Выслушивать подобные речи Молли было крайне неловко, хотя она отлично понимала, что они весьма далеки от истины.
– Итак, Молли, – продолжала мисс Браунинг, – не имеет значения, попала ты туда из-за твоих собственных достоинств, или же заслуг твоего достойного отца, или миссис Гибсон, расскажи нам, чем ты там занималась.
И Молли принялась повествовать им о том, что говорили и делали гости и хозяева, причем рассказ ее получился бы куда занимательнее, если бы она сумела забыть о том, что мачеха критически прислушивается к нему. Поэтому ей пришлось проявить сдержанность и ограничиться беглым обзором, что было верным способом испортить любое изложение. К тому же миссис Гибсон то и дело поправляла ее в том, что являлось непреложным фактом. Но самое большое негодование у нее вызвала прощальная речь миссис Гибсон, которую та адресовала обеим мисс Браунинг, когда они уже собрались уходить.
– Молли не нахвалится этим своим визитом, который она преподносит как невесть что, словно никто и никогда не бывал в таких домах, кроме нее. На следующей неделе она едет в Хэмли – ей надо несколько развеяться и успокоиться, собственно говоря.
Тем не менее с миссис Гуденоу, которая явилась выразить ей свои поздравления, миссис Гибсон разговаривала совсем другим тоном. Между этими двумя особами всегда существовала скрытая неприязнь, и потому беседа развивалась в следующем ключе.

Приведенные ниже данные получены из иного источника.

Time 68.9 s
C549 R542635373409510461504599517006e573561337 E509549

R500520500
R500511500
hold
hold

Первой начала миссис Гуденоу:
– Итак! Миссис Гибсон, я считаю своим долгом поздравить вас с замужеством Синтии, а также выразить соболезнования от имени матерей, лишившихся своих дочерей. Но, полагаю, вы не принадлежите к их числу.
Поскольку миссис Гибсон не была до конца уверена, какое «число» матерей заслуживает наибольшей похвалы, то обнаружила, что ей нелегко сформулировать свой ответ.

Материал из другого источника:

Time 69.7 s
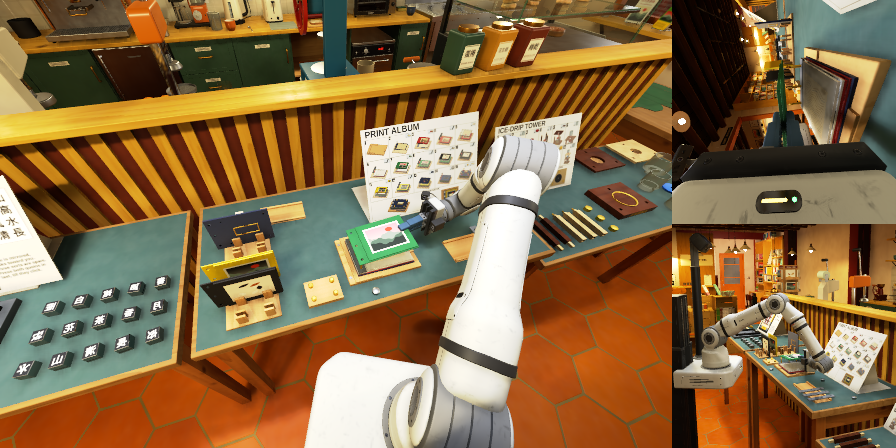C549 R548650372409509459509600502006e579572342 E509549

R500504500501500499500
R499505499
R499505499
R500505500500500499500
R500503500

– Дорогая Синтия! Нельзя не порадоваться ее счастью! – воскликнула она, но при этом сопроводила свою незаконченную мысль многозначительным вздохом.
– Вот именно. Синтия – молодая женщина, у которой всегда будет куча поклонников, поскольку, говоря по правде, ваша дочь – самое красивое создание из всех, что я видела в своей жизни. Но тем больше она нуждается в разумном наставнике. Что до меня, то я очень рада тому, что для нее все сложилось столь замечательно. Говорят, что мистер Гендерсон владеет состоянием намного больше того, что он мог бы заработать адвокатской практикой.